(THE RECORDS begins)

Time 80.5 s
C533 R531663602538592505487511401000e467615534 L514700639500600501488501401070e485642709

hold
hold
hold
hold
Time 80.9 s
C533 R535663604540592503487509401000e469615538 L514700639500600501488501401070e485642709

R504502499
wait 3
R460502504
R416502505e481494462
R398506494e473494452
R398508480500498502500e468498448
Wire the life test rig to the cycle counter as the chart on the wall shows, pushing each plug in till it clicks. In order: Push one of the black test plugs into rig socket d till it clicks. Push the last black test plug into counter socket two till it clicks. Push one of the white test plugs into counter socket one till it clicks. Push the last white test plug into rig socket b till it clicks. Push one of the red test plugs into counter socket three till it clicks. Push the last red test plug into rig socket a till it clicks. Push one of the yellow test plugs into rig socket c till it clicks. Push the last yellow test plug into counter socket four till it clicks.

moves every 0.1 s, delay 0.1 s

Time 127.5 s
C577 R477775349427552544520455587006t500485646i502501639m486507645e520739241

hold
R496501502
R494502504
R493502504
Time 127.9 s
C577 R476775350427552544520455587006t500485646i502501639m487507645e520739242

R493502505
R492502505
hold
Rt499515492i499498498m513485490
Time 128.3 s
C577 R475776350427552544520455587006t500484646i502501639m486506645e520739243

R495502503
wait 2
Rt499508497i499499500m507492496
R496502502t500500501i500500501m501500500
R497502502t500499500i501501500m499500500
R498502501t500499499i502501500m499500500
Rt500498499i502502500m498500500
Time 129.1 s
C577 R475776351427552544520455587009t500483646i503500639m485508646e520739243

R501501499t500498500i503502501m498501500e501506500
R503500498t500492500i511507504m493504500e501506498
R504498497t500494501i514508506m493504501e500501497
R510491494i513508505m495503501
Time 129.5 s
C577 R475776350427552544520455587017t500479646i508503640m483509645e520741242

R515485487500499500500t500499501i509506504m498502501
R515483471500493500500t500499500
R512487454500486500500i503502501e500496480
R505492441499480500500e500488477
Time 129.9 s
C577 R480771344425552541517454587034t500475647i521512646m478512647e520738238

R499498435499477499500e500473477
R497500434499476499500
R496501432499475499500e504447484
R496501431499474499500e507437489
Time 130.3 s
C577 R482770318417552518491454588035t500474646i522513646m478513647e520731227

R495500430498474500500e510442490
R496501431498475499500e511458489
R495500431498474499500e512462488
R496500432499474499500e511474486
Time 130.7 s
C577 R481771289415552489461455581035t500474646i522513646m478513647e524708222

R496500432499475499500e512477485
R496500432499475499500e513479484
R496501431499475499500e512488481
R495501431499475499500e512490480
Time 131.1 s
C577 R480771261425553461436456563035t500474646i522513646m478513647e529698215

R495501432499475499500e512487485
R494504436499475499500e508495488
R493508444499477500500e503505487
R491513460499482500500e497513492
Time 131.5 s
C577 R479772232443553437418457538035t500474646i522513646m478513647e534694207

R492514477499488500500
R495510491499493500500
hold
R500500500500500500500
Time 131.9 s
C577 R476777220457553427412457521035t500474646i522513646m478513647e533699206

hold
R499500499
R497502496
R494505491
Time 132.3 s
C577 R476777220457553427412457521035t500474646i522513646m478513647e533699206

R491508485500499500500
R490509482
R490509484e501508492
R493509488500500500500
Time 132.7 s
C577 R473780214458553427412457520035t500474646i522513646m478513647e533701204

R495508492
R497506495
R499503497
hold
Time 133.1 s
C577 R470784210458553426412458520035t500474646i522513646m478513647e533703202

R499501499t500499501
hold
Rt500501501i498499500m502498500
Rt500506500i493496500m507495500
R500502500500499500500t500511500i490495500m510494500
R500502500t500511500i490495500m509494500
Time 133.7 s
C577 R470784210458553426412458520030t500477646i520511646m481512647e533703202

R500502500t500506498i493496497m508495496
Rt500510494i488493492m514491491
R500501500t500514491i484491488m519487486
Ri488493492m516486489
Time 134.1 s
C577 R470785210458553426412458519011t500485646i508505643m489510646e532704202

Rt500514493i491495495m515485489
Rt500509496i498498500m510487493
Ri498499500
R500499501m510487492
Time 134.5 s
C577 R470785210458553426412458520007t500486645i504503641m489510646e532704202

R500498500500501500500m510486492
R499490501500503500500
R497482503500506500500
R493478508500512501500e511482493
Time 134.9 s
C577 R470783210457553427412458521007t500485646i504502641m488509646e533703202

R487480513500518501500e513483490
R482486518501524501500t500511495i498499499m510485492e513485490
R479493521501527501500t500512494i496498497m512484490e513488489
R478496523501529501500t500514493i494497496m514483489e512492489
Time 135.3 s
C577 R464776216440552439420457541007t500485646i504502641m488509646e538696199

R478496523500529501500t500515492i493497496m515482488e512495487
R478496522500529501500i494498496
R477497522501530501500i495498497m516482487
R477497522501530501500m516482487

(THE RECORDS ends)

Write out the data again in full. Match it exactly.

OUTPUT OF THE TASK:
Time 80.5 s
C533 R531663602538592505487511401000e467615534 L514700639500600501488501401070e485642709

hold
hold
hold
hold
Time 80.9 s
C533 R535663604540592503487509401000e469615538 L514700639500600501488501401070e485642709

R504502499
wait 3
R460502504
R416502505e481494462
R398506494e473494452
R398508480500498502500e468498448
Wire the life test rig to the cycle counter as the chart on the wall shows, pushing each plug in till it clicks. In order: Push one of the black test plugs into rig socket d till it clicks. Push the last black test plug into counter socket two till it clicks. Push one of the white test plugs into counter socket one till it clicks. Push the last white test plug into rig socket b till it clicks. Push one of the red test plugs into counter socket three till it clicks. Push the last red test plug into rig socket a till it clicks. Push one of the yellow test plugs into rig socket c till it clicks. Push the last yellow test plug into counter socket four till it clicks.

moves every 0.1 s, delay 0.1 s

Time 127.5 s
C577 R477775349427552544520455587006t500485646i502501639m486507645e520739241

hold
R496501502
R494502504
R493502504
Time 127.9 s
C577 R476775350427552544520455587006t500485646i502501639m487507645e520739242

R493502505
R492502505
hold
Rt499515492i499498498m513485490
Time 128.3 s
C577 R475776350427552544520455587006t500484646i502501639m486506645e520739243

R495502503
wait 2
Rt499508497i499499500m507492496
R496502502t500500501i500500501m501500500
R497502502t500499500i501501500m499500500
R498502501t500499499i502501500m499500500
Rt500498499i502502500m498500500
Time 129.1 s
C577 R475776351427552544520455587009t500483646i503500639m485508646e520739243

R501501499t500498500i503502501m498501500e501506500
R503500498t500492500i511507504m493504500e501506498
R504498497t500494501i514508506m493504501e500501497
R510491494i513508505m495503501
Time 129.5 s
C577 R475776350427552544520455587017t500479646i508503640m483509645e520741242

R515485487500499500500t500499501i509506504m498502501
R515483471500493500500t500499500
R512487454500486500500i503502501e500496480
R505492441499480500500e500488477
Time 129.9 s
C577 R480771344425552541517454587034t500475647i521512646m478512647e520738238

R499498435499477499500e500473477
R497500434499476499500
R496501432499475499500e504447484
R496501431499474499500e507437489
Time 130.3 s
C577 R482770318417552518491454588035t500474646i522513646m478513647e520731227

R495500430498474500500e510442490
R496501431498475499500e511458489
R495500431498474499500e512462488
R496500432499474499500e511474486
Time 130.7 s
C577 R481771289415552489461455581035t500474646i522513646m478513647e524708222

R496500432499475499500e512477485
R496500432499475499500e513479484
R496501431499475499500e512488481
R495501431499475499500e512490480
Time 131.1 s
C577 R480771261425553461436456563035t500474646i522513646m478513647e529698215

R495501432499475499500e512487485
R494504436499475499500e508495488
R493508444499477500500e503505487
R491513460499482500500e497513492
Time 131.5 s
C577 R479772232443553437418457538035t500474646i522513646m478513647e534694207

R492514477499488500500
R495510491499493500500
hold
R500500500500500500500
Time 131.9 s
C577 R476777220457553427412457521035t500474646i522513646m478513647e533699206

hold
R499500499
R497502496
R494505491
Time 132.3 s
C577 R476777220457553427412457521035t500474646i522513646m478513647e533699206

R491508485500499500500
R490509482
R490509484e501508492
R493509488500500500500
Time 132.7 s
C577 R473780214458553427412457520035t500474646i522513646m478513647e533701204

R495508492
R497506495
R499503497
hold
Time 133.1 s
C577 R470784210458553426412458520035t500474646i522513646m478513647e533703202

R499501499t500499501
hold
Rt500501501i498499500m502498500
Rt500506500i493496500m507495500
R500502500500499500500t500511500i490495500m510494500
R500502500t500511500i490495500m509494500
Time 133.7 s
C577 R470784210458553426412458520030t500477646i520511646m481512647e533703202

R500502500t500506498i493496497m508495496
Rt500510494i488493492m514491491
R500501500t500514491i484491488m519487486
Ri488493492m516486489
Time 134.1 s
C577 R470785210458553426412458519011t500485646i508505643m489510646e532704202

Rt500514493i491495495m515485489
Rt500509496i498498500m510487493
Ri498499500
R500499501m510487492
Time 134.5 s
C577 R470785210458553426412458520007t500486645i504503641m489510646e532704202

R500498500500501500500m510486492
R499490501500503500500
R497482503500506500500
R493478508500512501500e511482493
Time 134.9 s
C577 R470783210457553427412458521007t500485646i504502641m488509646e533703202

R487480513500518501500e513483490
R482486518501524501500t500511495i498499499m510485492e513485490
R479493521501527501500t500512494i496498497m512484490e513488489
R478496523501529501500t500514493i494497496m514483489e512492489
Time 135.3 s
C577 R464776216440552439420457541007t500485646i504502641m488509646e538696199

R478496523500529501500t500515492i493497496m515482488e512495487
R478496522500529501500i494498496
R477497522501530501500i495498497m516482487
R477497522501530501500m516482487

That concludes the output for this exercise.